I like Roger Fisher’s proposal for adding humanity back into the nuclear weapon equation: implant the launch codes in a volunteer. Require the president to murder someone up close and personal before he can choose to murder thousands (or more) from a distance.
And keep AI the FUCK away from war.
And keep AI the FUCK away from war.
Like SkyNet, they’ll come to the conclusion it all has to go.
[torment nexus intensifies]
The Second World War in Europe officially ended on May 8, 1945: German forces had already surrendered on most battlefronts, Mussolini had already been executed and Hitler committed suicide a week before the official surrender. Good riddance to bad rubbish—it pains me to have to clarify this. The Americans, Soviets and Europeans had already started kidnapping, coercing and collecting Nazi scientists like baseball cards. Japan soon after had sued for peace. The Manhattan Project had been completed only after the surrender of German and Italian forces.
So to address the “race” question[1]: Dr. Oppenheimer and the United States’ Manhattan Project were “ostensibly in a race against nobody.” The goalposts then moved, it was no longer Axis powers the Allies were in a race with; it was the Soviets and later the CCP, both Allies…until they weren’t. On who was there to test all this spent time, effort and money? Although advised against it by his own generals, United States President Truman said “Hiroshima.” Then after three days, Nagasaki.
While he was “working against the Nazis and the Japanese[2]” his own government had paranoically conspired against him (and his wife, friends and colleagues) spying on him since the 1930s, finally ending with his security clearance revoked in 1954.
The United States government issued loyalty tests to its workers with the following questions among the many:
- Is it proper to mix white and Negro blood plasma?
- There is a suspicion in your record that you are in sympathy with the underprivileged.
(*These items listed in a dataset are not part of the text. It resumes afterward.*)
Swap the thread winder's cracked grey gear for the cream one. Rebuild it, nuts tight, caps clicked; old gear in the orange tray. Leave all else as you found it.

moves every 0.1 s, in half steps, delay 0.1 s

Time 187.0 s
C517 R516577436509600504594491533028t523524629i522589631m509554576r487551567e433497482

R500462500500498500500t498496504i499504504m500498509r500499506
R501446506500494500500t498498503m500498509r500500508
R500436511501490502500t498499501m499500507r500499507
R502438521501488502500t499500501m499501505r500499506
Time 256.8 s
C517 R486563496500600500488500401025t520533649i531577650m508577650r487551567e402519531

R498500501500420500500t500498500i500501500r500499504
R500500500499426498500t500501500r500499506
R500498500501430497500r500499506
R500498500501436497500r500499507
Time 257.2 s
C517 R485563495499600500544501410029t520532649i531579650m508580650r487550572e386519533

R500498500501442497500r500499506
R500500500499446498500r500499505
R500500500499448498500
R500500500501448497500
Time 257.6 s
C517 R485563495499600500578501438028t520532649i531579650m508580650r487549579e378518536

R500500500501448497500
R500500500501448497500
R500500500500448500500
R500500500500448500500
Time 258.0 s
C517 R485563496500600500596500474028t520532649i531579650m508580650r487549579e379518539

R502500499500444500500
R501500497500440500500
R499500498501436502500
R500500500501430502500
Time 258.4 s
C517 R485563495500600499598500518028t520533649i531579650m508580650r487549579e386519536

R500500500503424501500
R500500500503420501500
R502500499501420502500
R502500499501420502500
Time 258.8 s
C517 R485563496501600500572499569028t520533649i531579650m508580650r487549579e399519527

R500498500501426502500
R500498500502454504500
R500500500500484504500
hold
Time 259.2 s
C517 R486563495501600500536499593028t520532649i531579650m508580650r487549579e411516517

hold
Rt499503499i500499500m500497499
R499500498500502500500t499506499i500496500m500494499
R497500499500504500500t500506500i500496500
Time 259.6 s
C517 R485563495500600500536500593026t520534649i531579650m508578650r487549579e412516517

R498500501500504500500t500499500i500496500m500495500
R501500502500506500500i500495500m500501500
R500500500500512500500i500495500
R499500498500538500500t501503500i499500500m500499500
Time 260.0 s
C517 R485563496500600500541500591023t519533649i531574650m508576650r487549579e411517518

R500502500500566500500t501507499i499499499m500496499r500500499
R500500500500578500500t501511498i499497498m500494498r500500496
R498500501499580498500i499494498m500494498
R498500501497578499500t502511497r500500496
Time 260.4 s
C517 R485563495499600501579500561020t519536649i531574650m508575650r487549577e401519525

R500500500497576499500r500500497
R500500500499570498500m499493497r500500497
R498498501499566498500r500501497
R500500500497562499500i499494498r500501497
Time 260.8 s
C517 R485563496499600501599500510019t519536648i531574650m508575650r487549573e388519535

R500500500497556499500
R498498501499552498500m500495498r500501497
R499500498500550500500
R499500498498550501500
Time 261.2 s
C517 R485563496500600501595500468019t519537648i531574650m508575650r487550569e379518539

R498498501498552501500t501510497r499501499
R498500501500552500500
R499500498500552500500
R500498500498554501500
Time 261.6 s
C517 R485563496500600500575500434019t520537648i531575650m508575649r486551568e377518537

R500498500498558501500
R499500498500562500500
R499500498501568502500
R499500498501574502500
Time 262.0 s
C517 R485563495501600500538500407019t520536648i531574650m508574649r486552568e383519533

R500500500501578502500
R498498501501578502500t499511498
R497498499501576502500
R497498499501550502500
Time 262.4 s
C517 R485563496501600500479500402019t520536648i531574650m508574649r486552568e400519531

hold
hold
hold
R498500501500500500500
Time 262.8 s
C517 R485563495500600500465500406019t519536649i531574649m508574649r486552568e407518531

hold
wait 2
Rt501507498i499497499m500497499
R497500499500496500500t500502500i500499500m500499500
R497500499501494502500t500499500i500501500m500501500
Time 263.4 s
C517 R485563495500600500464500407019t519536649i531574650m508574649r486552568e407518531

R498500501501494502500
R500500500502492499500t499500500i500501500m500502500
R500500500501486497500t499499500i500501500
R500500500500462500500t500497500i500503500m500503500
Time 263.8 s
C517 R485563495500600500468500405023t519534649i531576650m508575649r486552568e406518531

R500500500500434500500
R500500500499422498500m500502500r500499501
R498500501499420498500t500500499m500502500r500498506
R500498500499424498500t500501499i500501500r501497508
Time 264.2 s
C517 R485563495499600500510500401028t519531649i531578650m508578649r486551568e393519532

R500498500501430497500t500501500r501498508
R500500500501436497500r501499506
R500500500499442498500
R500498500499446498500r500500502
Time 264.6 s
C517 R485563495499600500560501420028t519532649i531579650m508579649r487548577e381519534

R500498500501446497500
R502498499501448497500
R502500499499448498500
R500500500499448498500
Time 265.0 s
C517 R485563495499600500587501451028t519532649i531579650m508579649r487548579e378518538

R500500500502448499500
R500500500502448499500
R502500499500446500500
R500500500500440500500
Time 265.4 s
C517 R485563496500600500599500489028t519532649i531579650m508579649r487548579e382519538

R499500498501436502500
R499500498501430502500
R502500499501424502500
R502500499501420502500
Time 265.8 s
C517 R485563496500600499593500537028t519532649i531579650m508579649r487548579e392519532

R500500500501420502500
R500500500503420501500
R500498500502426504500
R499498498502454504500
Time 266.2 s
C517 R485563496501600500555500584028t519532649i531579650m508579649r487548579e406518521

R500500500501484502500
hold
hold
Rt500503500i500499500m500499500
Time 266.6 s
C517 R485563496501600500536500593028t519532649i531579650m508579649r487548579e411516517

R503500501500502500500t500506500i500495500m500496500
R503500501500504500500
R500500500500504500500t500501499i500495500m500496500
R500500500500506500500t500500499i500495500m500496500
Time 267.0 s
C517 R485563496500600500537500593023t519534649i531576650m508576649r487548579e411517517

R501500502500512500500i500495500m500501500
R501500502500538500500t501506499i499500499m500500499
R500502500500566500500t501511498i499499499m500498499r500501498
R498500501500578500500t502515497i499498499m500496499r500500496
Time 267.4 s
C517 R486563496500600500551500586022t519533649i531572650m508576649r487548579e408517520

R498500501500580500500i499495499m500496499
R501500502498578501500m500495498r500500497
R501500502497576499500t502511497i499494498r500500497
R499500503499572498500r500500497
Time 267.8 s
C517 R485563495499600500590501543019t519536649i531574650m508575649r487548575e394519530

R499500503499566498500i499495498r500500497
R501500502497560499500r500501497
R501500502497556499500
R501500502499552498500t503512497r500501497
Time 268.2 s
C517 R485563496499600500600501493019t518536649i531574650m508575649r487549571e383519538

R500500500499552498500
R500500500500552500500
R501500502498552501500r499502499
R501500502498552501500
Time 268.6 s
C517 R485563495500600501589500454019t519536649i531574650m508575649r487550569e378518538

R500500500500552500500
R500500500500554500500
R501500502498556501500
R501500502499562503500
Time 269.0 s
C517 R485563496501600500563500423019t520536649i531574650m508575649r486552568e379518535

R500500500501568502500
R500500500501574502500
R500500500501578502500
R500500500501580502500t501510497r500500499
Is that true?
- What were your feelings at that time concerning race equality?
- Have you ever made statements about the “downtrodden masses” and “underprivileged people”?
If I hadn’t already revealed this was the United States of America issuing these questions, to whom might you have attached such sentiment?
So, you’ll have to pardon me if I questioned exactly who this race was against or which fascist regime. I will not abide simplistic, populist phrases such as “Oppenheimer was ostensibly in a race against a fascist regime to get the bomb, with the fate of the free world hanging in the balance.” I can just picture the cover to that comic book!
HistoryReality is never cut and dried and sloganized like that.Oh, darn. We didn’t even touch on why those rocket-owning billionaires might possibly be interested in AI.
Fair enough, I misunderstood your point and stand corrected. I do believe the key word here is “ostensibly” : I do not believe in the simplistic view that this was a race against the Nazis, but Oppenheimer and some of his colleagues might have.
As for the rest of your points, I heartily agree. The US never really opposed the Nazi ideology per se, nor did hiring them bother them at all afterwards.
Thank you for the effort and detailed reply. Much appreciated and interesting read!
Nuclear Weapons: Preventing World Wars for over 75 years.